Projenin kıymetine dikkati çeken Güler, şöyle devam etti:
“Şimdi hemşehrilerimiz tekrar topraklarına geri dönüyorlar. Gurbet türküleri söylemeden, artık artık kendi memleketlerine dönüyorlar. Bu hem tarımı hem birebir vakitte besin kesimini kıymetlendirmiş oluyor. Buna bağlı olarak da turizmi, hayvancılığı geliştiriyoruz. Tam bir entegrasyon içerisinde sulama yatırımlarıyla birlikte Ordu’muz hakikaten ilgiyle izlenen bir vilayet durumunda. Burada yapmak istediğimiz öncelikle, doğduğu yerde doymak. İkincisi de kendi kendine kâfi bir kent olabilmek için çalışmalar yapıyoruz.”
Güler, ekonomik olarak da gelir getirici çalışmalar olduğu için yatırımların bu alana yönlendirildiğine dikkati çekerek bu çalışmalarla hem zenginlik hem de besin güvenliğinin sağlandığını söyledi.
Soğuk hava depolarını faaliyete geçirerek çalışmaları sürdürülebilir hale getirmeye çaba gösterdiklerini de lisana getiren Güler, “Topyekun bir çalışma var.
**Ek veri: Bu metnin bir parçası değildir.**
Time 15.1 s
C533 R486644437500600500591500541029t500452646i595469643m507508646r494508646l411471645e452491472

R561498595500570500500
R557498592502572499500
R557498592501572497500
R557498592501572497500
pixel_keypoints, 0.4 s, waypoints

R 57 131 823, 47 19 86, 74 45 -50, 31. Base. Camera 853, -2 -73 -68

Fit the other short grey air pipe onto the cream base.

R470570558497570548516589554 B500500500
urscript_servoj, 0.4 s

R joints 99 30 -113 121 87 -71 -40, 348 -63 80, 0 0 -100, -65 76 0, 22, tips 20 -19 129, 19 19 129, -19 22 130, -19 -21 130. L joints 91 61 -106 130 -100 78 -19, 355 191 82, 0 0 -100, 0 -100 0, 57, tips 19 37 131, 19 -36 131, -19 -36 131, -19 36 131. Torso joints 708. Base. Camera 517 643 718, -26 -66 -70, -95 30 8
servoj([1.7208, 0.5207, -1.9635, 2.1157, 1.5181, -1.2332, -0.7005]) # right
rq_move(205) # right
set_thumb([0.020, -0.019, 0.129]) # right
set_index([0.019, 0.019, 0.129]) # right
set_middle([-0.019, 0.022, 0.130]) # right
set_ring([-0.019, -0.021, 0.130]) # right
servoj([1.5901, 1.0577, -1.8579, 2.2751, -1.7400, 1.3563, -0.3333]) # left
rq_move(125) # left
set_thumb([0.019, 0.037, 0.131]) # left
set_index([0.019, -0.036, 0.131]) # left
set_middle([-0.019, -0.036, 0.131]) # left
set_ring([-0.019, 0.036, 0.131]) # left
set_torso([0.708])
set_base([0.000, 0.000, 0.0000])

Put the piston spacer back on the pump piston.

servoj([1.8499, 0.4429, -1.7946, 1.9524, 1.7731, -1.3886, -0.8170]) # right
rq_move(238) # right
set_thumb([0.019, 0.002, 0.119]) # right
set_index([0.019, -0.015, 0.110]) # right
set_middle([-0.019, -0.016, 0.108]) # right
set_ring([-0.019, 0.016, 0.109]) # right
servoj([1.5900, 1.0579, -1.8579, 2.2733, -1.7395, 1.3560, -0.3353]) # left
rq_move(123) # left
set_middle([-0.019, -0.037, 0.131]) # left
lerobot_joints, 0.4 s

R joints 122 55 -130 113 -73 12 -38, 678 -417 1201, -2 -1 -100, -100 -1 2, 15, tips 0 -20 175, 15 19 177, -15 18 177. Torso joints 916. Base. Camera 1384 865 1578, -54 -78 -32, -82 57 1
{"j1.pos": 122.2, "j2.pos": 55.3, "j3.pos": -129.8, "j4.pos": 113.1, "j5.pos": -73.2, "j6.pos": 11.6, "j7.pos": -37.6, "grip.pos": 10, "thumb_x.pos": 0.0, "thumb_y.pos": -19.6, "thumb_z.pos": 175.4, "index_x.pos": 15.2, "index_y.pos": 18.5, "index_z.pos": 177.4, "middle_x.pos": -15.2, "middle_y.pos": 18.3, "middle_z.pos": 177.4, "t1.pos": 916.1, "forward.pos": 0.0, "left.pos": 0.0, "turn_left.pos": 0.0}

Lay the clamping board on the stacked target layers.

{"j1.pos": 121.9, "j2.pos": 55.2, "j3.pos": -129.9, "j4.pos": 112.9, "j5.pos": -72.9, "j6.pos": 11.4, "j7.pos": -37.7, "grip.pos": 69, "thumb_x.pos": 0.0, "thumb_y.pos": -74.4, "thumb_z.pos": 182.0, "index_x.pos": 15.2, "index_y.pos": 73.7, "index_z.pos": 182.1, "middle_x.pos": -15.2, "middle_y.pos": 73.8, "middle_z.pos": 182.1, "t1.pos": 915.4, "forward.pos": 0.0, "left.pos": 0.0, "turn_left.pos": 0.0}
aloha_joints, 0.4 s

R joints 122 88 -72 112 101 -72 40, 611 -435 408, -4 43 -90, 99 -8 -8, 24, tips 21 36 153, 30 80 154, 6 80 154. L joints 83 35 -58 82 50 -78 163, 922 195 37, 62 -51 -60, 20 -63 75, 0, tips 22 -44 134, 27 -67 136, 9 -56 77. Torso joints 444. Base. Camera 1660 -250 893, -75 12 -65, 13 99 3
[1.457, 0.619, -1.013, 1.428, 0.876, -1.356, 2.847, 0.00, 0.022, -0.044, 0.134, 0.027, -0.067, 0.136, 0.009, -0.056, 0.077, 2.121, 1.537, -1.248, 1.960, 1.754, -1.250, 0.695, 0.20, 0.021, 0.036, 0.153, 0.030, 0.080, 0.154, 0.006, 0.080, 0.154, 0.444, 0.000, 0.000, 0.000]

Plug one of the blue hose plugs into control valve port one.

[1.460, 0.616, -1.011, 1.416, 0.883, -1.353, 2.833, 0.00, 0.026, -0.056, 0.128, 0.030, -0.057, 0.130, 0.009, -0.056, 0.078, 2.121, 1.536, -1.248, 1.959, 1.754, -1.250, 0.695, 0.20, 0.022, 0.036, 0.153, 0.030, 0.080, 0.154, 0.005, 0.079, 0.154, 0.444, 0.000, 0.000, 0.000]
Klasik belediyeciliğin dışında olan bu çalışma halkımızı hem keyifli ediyor hem de unutulan kaynaklara tekrar dönmelerini sağlıyor.” dedi.
GELİR GETİRİCİ ESERLER YETİŞTİRİLİYOR
Güler, bu alandaki çalışmalar sayesinde, bölgede 10 bin yıllık geçmişi olan buğdaya tekrar sahip çıkıldığını, gelir getirici eserler ortasında yer alan salep ve mavi yemişin üretiminin de canlandırıldığını söyledi.
Biyoinovasyon Merkezinde doku kültürüyle kendi fide ve fidanlarını yetiştirdiklerini belirten Güler, böylelikle kendi içinde bir döngü oluşturduklarını anlattı.
Güler, hem boş toprakların tarıma kazandırmasını hem de yeni eser denemelerini çok önemsediklerini vurgulayarak bunların tamamının klasik belediyeciliğin dışındaki uygulamalar olduğunu lisana getirdi.
Ziraî çalışmaların istihdama katkısı olduğuna işaret eden Güler, “Mesela üniversite öğrencileri değişik uygulamalara girdiler, bıldırcın üretimine geçtiler. Mantar, arı sütü üretimlerimiz, başkan bayan çiftçi çalışmalarımız var.” diye konuştu.
Güler, gelir kaynaklarının artması, kooperatifçiliğin gelişmesi ve bayanların iktisada katılmasının çok kıymetli olduğunu söz ederek şu değerlendirmede bulundu.
“Nüfusumuzun yarısı bayan, münasebetiyle bayanları devreye sokuyoruz. Yüzde 60’ı genç, gençler devreye giriyor. Üretici durumunda olmaları da tıpkı vakitte toplumsal güvenlikleri ve gelecekleri açısından değerli. Hasebiyle birebir vakitte keyifli bir toplum oluşuyor zira fındık bir ay, 11 ay boş kalıyorlardı. Artık 11 ayı da kıymetlendiriyoruz.”